Successivamente promosse altri interventi nel palazzo Spada di Roma, dove furono chiamati Giacomo Wernie, Filippo Zucchetti (entrambi già attivi nella chiesa di Castel Viscardo), Paolo Gamba, Michelangelo Ricciolini e altri.[25] Gli ingenti lavori di ammodernamento del palazzo, con cicli floreali, a festoni o con altre decorazioni furono avviati per sua volontà tra il 1690 e 1700 col fine anche celebrativo delle nozze che il figlio Clemente avrebbe avuto da lì a breve.[25] Il lavoro più notevole fu quello del Ricciolini, il quale assieme ad aiuti si occupò di realizzare per il soffitto di una sala del palazzo (l'attuale III sala della Galleria musale) sei pitture a tempera su tela con raffigurazioni allegoriche delle quattro parti del mondo (Europa e Asia e Africa e America), dei quattro elementi della terra (Fuoco e Aria e Acqua e Terra) e delle quattro stagioni (Estate e Primavera e Autunno e Inverno).[26]
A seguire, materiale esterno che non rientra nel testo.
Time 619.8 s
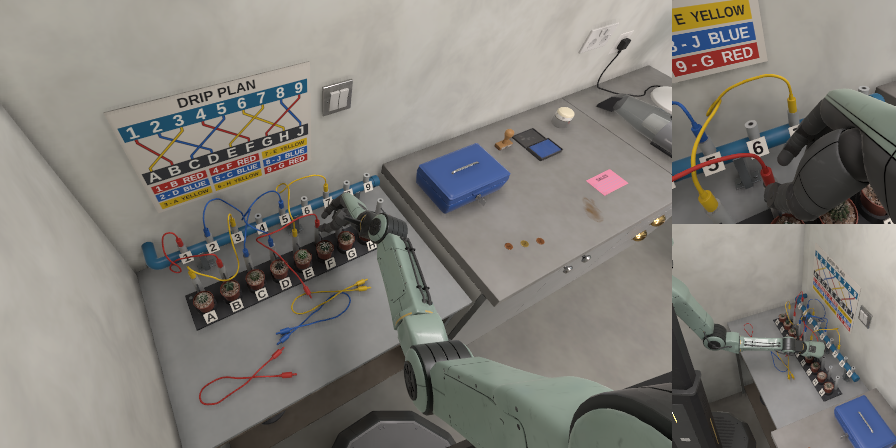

Bernardino tenne la collezione fino alla morte, nel 1716, quando poi la lasciò al figlio primogenito, Clemente Spada.[8]

Gli apporti del cardinale Fabrizio Spada[modifica | modifica wikitesto]

Ritratto del cardinale Fabrizio Spada, Sebastiano Ceccarini

Sia in termini quantitativi che qualitativi l'apporto che diede il cardinale Fabrizio Spada è equiparabile solo a quello del cardinale Bernardino.

Fabrizio Spada, sestogenito di Orazio, era uomo colto e istruito anch'egli, che si trovò a operare sotto i pontificati di Clemente X Altieri, che lo nominò cardinale nel 1675, Innocenzo XI Odescalchi, Innocenzo XII Pignatelli e infine Clemente XI Albani.[27]

Gli interventi che promosse il cardinale furono incentrati non solo negli ammodernamenti del palazzo Spada, che riguardavano le decorazioni a mobilia e ad affreschi delle sale, ma anche gli ampliamenti della Galleria grande e quindi della collezione d'arte.[28] Fabrizio si occupò di commissionare e acquistare una serie di tele a carattere mitologico-storico classicista con una evidente "passione" verso le vedute architettoniche.[28] Il cardinale non disdegnava tuttavia anche altre correnti, come quella della scuola dei bamboccianti, fiamminga e caravaggista.[29]

Nel 1699 è registrato il pagamento di 90 scudi per il Salomone che adora gli idoli di Lazzaro Baldi, nello stesso anno a Daniel Seiter fu pagata la Lucrezia romana (dispersa), sempre nel 1711 si occupò di acquistare dagli eredi del Baldi una serie di dodici dipinti con Storie dei dodici Cesari, al 1699 risale anche l'acquisto di due tele di Francesco Galori, Davide che danza davanti all'Arca e il Trionfo di David.[29] A Giuseppe Chiari furono commissionati tra il 1695 e il 1699 quattro tele, Latona, Bacco e Mercurio, Apollo e Dafne e infine Bacco e Arianna.[28] Risale agli acquisti di Fabrizio Spada anche la Borea che rapisce Oritha di Francesco Solimena.[29]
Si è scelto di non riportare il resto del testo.